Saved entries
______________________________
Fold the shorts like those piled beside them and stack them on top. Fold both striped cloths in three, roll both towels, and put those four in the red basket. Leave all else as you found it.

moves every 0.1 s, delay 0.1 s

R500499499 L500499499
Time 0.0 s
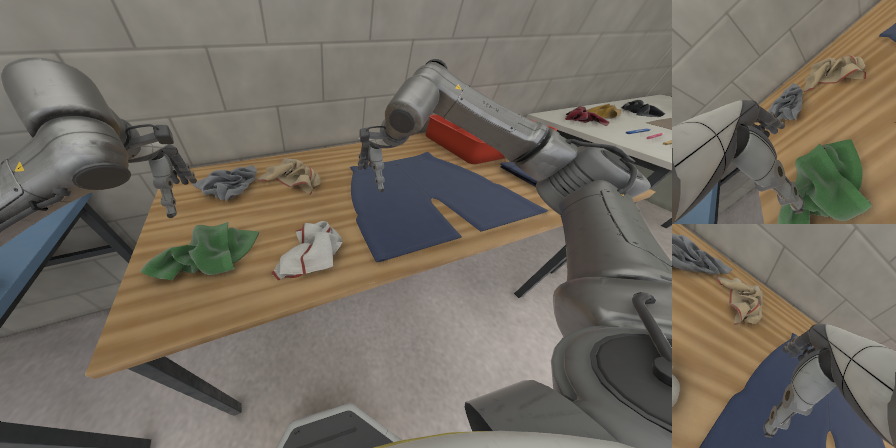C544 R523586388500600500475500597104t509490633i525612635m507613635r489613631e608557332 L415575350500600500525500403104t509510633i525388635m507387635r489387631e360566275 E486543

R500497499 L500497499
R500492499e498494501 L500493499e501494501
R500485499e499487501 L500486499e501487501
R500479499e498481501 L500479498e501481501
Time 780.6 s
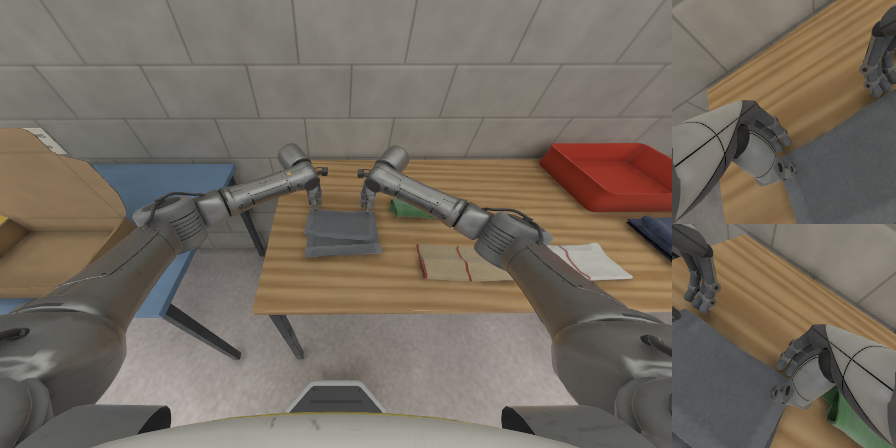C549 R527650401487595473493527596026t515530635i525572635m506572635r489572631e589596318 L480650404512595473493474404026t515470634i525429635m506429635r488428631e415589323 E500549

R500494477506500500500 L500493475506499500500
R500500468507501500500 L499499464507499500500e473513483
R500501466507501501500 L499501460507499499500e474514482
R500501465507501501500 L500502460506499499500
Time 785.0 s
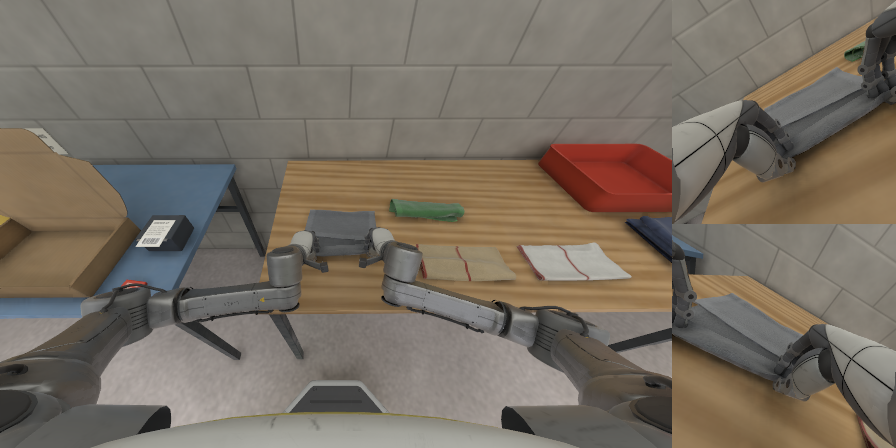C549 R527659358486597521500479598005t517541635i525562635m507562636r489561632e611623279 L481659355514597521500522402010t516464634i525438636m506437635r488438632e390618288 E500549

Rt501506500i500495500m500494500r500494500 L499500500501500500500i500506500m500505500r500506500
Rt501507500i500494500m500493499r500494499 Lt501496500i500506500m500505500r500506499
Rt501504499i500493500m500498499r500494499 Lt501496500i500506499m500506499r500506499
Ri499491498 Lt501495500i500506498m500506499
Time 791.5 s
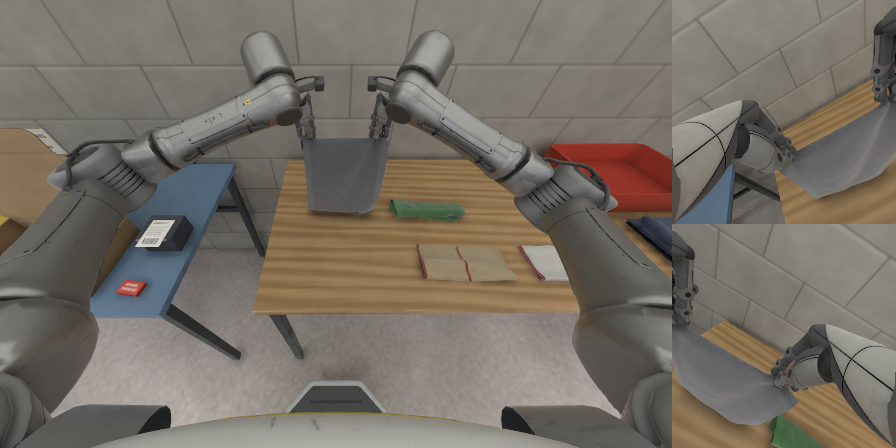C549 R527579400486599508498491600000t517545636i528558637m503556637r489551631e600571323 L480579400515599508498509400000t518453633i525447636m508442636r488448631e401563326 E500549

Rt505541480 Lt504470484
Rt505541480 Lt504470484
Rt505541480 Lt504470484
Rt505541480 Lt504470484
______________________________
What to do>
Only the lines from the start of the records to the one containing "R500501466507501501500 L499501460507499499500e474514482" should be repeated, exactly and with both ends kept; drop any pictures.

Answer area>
Fold the shorts like those piled beside them and stack them on top. Fold both striped cloths in three, roll both towels, and put those four in the red basket. Leave all else as you found it.

moves every 0.1 s, delay 0.1 s

R500499499 L500499499
Time 0.0 s
C544 R523586388500600500475500597104t509490633i525612635m507613635r489613631e608557332 L415575350500600500525500403104t509510633i525388635m507387635r489387631e360566275 E486543

R500497499 L500497499
R500492499e498494501 L500493499e501494501
R500485499e499487501 L500486499e501487501
R500479499e498481501 L500479498e501481501
Time 780.6 s
C549 R527650401487595473493527596026t515530635i525572635m506572635r489572631e589596318 L480650404512595473493474404026t515470634i525429635m506429635r488428631e415589323 E500549

R500494477506500500500 L500493475506499500500
R500500468507501500500 L499499464507499500500e473513483
R500501466507501501500 L499501460507499499500e474514482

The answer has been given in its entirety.